I wish to apply the same data analysis to multiple data time series. However the number of data series is variable. So instead of hard-coding each series' analysis I would like to be able to specify the number and name of the funds and then have the same data-manipulation done to all before they are combined into a single portfolio.
Specifically I have an exel file where each worksheet is a time series where the first column is dates and the second column is prices.
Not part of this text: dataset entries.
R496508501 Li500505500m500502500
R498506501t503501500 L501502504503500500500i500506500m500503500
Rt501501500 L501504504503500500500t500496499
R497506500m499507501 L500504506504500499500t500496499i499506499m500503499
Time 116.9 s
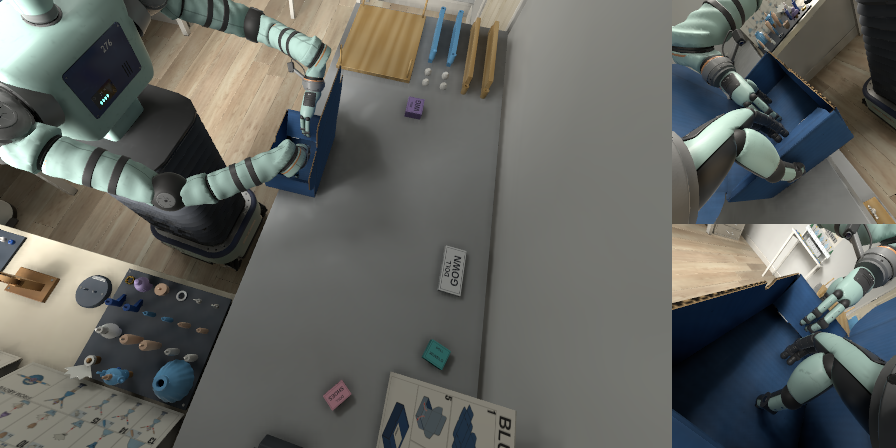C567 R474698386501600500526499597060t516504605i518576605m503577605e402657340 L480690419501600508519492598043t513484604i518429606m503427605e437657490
The dates for all funds may not correspond so the individual worksheets must be sifted for dates that occur in all the funds before combining into one data set where there is one column of dates and all other columns correspond to the data of each of the present funds.
This combined data set is then analysed for means and variances etc.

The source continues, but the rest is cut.